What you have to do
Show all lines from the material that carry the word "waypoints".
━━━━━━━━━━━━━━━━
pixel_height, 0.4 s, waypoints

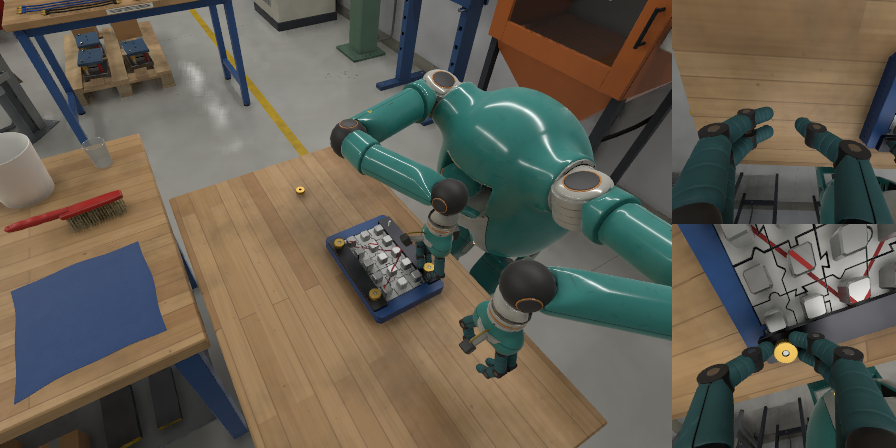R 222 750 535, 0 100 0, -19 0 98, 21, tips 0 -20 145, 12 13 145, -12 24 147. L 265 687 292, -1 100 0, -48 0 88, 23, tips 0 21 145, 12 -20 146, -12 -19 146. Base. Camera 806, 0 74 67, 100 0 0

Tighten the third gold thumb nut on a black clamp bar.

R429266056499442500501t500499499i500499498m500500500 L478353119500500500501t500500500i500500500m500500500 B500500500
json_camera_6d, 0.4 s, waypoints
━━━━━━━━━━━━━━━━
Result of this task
pixel_height, 0.4 s, waypoints
json_camera_6d, 0.4 s, waypoints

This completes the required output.